Phase 2 - Attention Bias Injection:

# Additive pre-softmax bias (not multiplicative)
# Delta(t) modulation: bias stronger at early timesteps, fade to zero
delta_t = 1.0 - (t / T_max)  # decreases over denoising
bias = delta_t * spatial_layout_bias  # [H, W] -> added to attn_weights

attn_weights = attn_weights + bias  # pre-softmax addition
attn = softmax(attn_weights)

FLUX adaptation feasibility (HIGH): FLUX's cross-attention handles text→image injection. Replace Wan's temporal attention with FLUX's image-text cross-attention. Same MeanShift+DBSCAN layout works. Main challenge: FLUX's MMDiT is natively joint, Wan treats them separately.

HandCraft / RHanDS: Attention-Based Anatomy Correction¶

Post-generation approaches that use attention manipulation for correct hand anatomy.

HandCraft (WACV 2025): uses MANO parametric hand model to generate conditioning depth maps, then ControlNet-conditions an inpainting pass.

RHanDS (AAAI 2025): decoupled structure + style guidance in attention space: - Structure path: hand mesh depth → structure conditioning branch - Style path: malformed hand itself → style preservation branch - Merge: attention-level fusion, not image-level

Result: preserves original skin tone and lighting better than HandRefiner because it operates in attention space, not pixel space.

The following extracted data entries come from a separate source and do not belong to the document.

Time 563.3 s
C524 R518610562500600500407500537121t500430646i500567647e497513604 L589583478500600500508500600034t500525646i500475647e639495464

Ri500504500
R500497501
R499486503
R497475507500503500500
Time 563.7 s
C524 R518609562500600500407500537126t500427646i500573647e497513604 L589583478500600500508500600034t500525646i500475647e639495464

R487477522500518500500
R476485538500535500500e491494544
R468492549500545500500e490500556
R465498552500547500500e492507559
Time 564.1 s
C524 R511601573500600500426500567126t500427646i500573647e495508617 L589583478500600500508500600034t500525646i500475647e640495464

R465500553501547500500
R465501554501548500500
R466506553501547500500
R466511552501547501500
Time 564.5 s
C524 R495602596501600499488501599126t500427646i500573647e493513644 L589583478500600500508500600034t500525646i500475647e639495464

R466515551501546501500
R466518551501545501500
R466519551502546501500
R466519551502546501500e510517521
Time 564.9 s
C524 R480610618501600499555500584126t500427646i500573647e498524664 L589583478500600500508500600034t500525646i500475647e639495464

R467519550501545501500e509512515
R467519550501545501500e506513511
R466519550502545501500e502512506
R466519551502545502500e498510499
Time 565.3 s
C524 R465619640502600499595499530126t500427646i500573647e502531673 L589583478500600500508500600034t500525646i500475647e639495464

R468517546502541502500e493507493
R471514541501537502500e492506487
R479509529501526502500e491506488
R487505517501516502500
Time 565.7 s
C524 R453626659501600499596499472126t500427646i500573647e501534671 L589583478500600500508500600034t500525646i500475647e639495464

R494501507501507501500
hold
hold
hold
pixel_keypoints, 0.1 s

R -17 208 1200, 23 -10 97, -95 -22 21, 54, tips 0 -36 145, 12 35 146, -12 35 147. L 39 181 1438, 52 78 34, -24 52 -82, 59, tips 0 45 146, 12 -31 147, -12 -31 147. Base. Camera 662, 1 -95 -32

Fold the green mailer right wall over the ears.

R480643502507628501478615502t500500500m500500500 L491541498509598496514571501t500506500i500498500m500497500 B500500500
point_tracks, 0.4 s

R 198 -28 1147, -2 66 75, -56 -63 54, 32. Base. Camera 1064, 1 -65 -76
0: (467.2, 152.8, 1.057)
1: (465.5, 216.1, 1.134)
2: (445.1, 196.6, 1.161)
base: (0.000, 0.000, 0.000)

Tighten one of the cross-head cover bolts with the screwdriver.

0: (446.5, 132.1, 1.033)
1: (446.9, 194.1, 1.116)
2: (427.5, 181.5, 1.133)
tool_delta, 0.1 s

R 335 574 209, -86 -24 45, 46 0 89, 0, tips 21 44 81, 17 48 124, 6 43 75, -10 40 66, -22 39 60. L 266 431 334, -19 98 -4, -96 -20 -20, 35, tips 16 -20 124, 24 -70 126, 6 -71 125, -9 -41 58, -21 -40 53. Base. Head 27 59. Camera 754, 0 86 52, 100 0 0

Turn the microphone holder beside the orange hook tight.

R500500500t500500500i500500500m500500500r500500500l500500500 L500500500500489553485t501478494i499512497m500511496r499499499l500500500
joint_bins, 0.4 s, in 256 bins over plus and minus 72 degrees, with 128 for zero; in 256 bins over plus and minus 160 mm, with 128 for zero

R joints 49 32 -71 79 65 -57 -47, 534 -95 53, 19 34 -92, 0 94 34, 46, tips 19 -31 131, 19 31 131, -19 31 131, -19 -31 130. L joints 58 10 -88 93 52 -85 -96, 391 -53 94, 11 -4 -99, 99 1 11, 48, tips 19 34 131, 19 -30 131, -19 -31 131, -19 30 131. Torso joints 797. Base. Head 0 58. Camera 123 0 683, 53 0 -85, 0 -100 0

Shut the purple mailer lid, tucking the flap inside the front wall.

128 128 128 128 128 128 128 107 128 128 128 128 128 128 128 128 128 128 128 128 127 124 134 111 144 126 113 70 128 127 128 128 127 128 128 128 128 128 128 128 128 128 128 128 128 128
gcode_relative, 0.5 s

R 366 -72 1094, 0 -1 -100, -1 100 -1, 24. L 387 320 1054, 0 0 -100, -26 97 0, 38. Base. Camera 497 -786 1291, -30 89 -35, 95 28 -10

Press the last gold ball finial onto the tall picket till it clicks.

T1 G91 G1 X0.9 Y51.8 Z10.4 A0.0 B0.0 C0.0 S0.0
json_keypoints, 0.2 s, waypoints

Practical Implementations¶

ComfyUI Nodes¶

Node	Purpose	GitHub
Regional-Prompting-FLUX	Region-specific prompts via attention masks	instantX-research
ComfyUI-NAG	Normalized Attention Guidance (negative guidance)	ChenDarYen/ComfyUI-NAG
ComfyUI_Flux2Klein-Enhancer	Boost prompt adherence via embedding scaling	capitan01R
ComfyUI-Impact-Pack	FaceDetailer/DetailerForEach for anatomy post-processing	ltdrdata

Layer Targeting for Editing¶

# FLUX block analysis for targeted LoRA training
# Skip content blocks (20-29) → train ONLY style blocks (30-57)
# SplitFlux approach: 30% faster training, better style/content separation

split_flux_target_blocks = list(range(30, 57))  # style layers only

Gotchas¶

Regional prompting quality depends on region mask precision: soft/blurred masks cause concept bleed. Binary masks with hard edges work better for FLUX's attention structure.
ConceptAttention returns layer-averaged maps: individual layer maps vary significantly. Inspect layer 20-30 for semantic content, layers 1-10 for low-level texture.
TACA temperature too low causes oversaturation: temperature < 0.5 makes cross-attention too sharp, object outlines become cartoonish. Start at 1.0 and tune down.
Stitch's two-phase approach doubles generation time: each subject requires a full forward pass. For >3 subjects, generation time scales linearly.
NUMINA layout construction fails on abstract counting ("a dozen roses", "many birds"): MeanShift+DBSCAN needs a specific integer target count for reliable layout.